Global Business Cycle Indicators
|Benchmark Revisions - July 2007|
Press Release Archive
Released: Tuesday, April 15, 2003
The Conference Board announced today that the leading index for the U.K. decreased 0.6 percent, and the coincident index increased 0.1 percent in February.
- While the leading index has declined in the last five months, the cumulative decline is still relatively shallow compared to declines in previous recessions. This month’s decline in the leading index is primarily due to weaker stock prices and consumer confidence.
- The six-month diffusion index (a measure of the proportion of components that are increasing) has been steadily decreasing in the last six months. This, coupled with the weakness in the leading index is an indication that growth in economic activity will continue to slow.
- The coincident index, a measure of current economic conditions, continued to increase modestly. Retail sales have been weak but growth in employment and household disposable income have continued to boost the coincident index.

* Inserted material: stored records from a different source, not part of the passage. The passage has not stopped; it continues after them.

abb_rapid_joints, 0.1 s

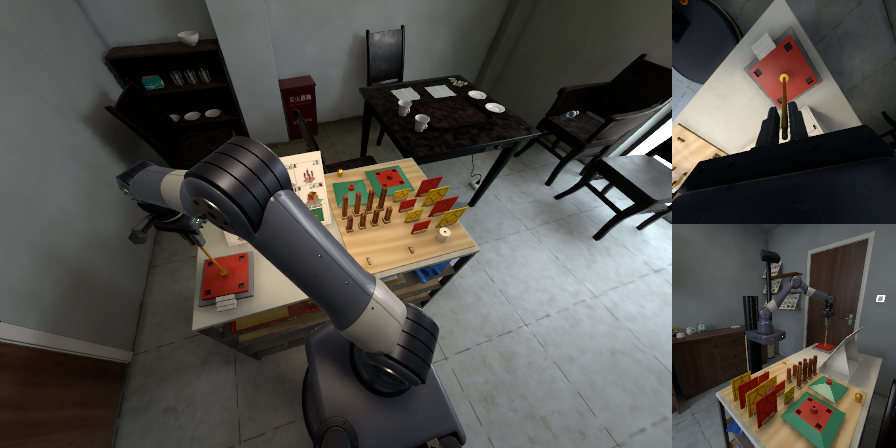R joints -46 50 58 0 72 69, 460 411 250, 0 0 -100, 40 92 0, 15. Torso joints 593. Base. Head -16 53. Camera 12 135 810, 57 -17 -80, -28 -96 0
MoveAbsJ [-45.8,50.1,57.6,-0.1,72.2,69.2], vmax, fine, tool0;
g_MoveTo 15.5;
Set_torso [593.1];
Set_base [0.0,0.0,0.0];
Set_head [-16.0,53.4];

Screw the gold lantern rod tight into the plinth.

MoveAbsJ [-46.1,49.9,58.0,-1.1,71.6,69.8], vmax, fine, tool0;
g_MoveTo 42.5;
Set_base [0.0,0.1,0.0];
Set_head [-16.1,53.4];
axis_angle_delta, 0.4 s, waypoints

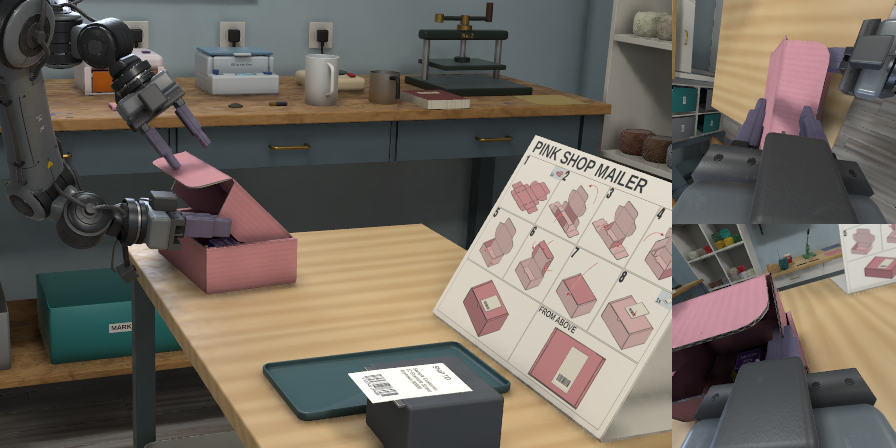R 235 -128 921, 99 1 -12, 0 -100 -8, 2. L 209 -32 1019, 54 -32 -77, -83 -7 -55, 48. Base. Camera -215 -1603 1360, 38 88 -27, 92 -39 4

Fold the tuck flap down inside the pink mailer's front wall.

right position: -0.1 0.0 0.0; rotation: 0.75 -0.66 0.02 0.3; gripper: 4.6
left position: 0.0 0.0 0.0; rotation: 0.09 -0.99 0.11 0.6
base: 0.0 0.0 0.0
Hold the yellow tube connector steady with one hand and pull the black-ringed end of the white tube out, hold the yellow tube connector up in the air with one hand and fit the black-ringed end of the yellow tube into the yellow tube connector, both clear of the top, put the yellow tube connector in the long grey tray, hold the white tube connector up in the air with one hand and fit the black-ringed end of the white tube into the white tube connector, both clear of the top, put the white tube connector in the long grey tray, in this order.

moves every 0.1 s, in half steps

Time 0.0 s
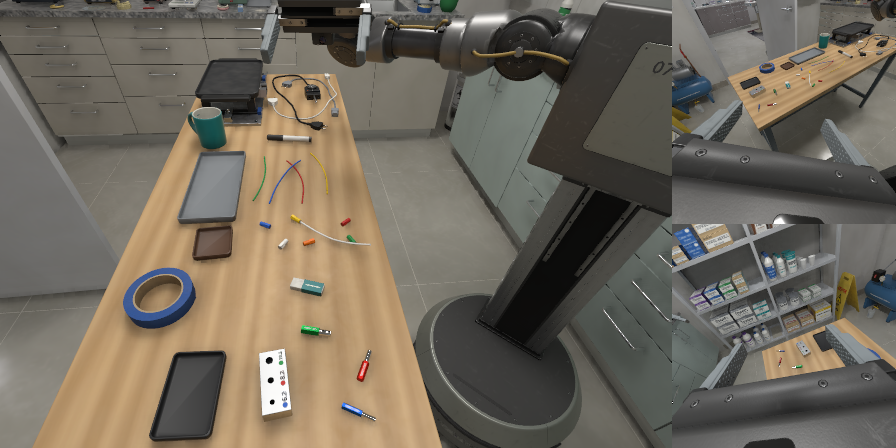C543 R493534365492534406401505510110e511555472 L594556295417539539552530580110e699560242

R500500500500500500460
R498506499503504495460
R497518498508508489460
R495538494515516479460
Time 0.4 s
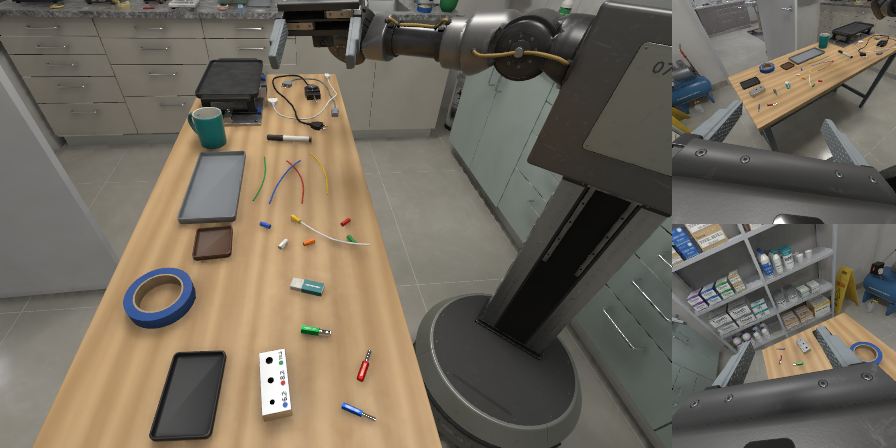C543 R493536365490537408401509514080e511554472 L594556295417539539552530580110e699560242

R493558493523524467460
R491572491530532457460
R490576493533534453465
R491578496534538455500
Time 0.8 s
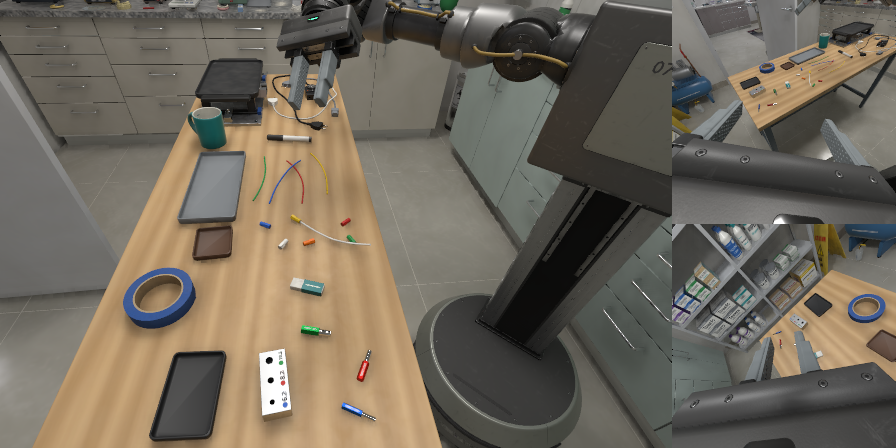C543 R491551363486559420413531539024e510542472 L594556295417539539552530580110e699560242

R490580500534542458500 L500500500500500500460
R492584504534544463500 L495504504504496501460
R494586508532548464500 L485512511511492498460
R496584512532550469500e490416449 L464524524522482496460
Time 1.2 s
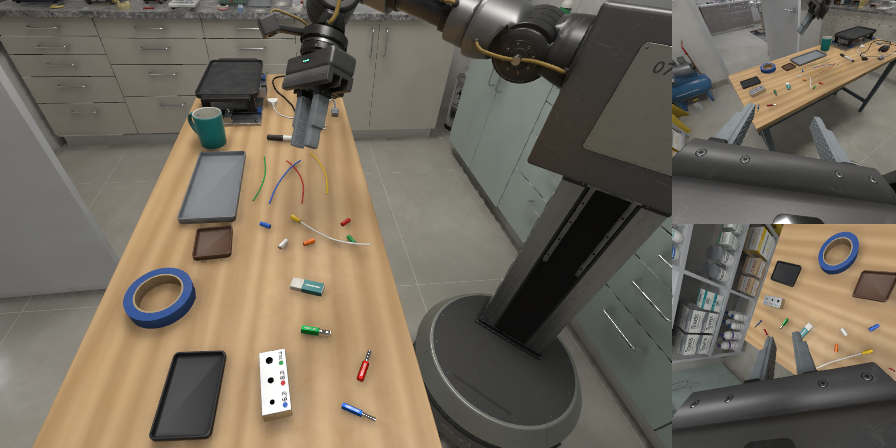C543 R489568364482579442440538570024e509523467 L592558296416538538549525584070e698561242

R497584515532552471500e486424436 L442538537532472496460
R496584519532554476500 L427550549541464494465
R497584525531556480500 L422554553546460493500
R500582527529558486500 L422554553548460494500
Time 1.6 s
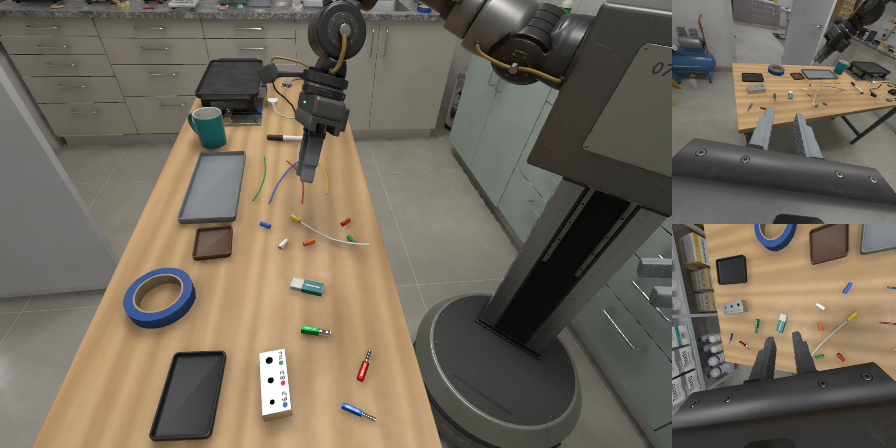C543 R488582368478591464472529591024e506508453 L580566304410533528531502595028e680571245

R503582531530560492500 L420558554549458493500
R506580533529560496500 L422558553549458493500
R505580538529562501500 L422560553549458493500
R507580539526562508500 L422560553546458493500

LEADING INDICATORS. Five of the nine components that make up the leading index decreased in February. The negative contributors – from the largest negative contributor to the smallest – are consumer confidence, order book volume, stock prices, the volume of expected output, and new orders for engineering industries*. The three positive contributors to the index – beginning with the largest positive contributor - are housing starts*, productivity for the whole economy*, and the fixed interest price index. Operating surplus of corporations* was unchanged in February.
With the 0.6 percent decrease in February, the leading index now stands at 123.7 (1990=100). Based on revised data, this index decreased 0.2 percent in January and decreased 0.4 percent in December. During the six-month span through February, the leading index decreased 1.4 percent with three of the nine components advancing (diffusion index, six-month span equals 33.3 percent).
COINCIDENT INDICATORS. Three of the four components that make up the coincident index increased in February. Employment* was the largest contributor, followed by equal contributions from industrial production and real household disposable income*. Retail sales held steady in February.
With a 0.1 percent increase in January, the coincident index now stands at 113.9 (1990=100). This index held steady in January and increased 0.1 percent in December. During the six-month period through February, the coincident index increased 0.7 percent, with three of the four components advancing (diffusion index, six-month span equals 75 percent).
The data series used by The Conference Board to compute the two composite indexes reported in the tables in this release are those available "as of" 10 A.M. ET on April 14, 2003. Some series are estimated as noted below.
NOTES: Series in the leading index that are based on The Conference Board estimates are housing building starts, new orders in engineering industries, productivity of the whole economy, and operating surplus of corporations. Series in the coincident index that are based on The Conference Board estimates are employment and real household disposable income.
THESE DATA ARE FOR ANALYSIS PURPOSES ONLY. NOT FOR REDISTRIBUTION, PUBLISHING, DATABASING, OR PUBLIC POSTING WITHOUT EXPRESS WRITTEN PERMISSION.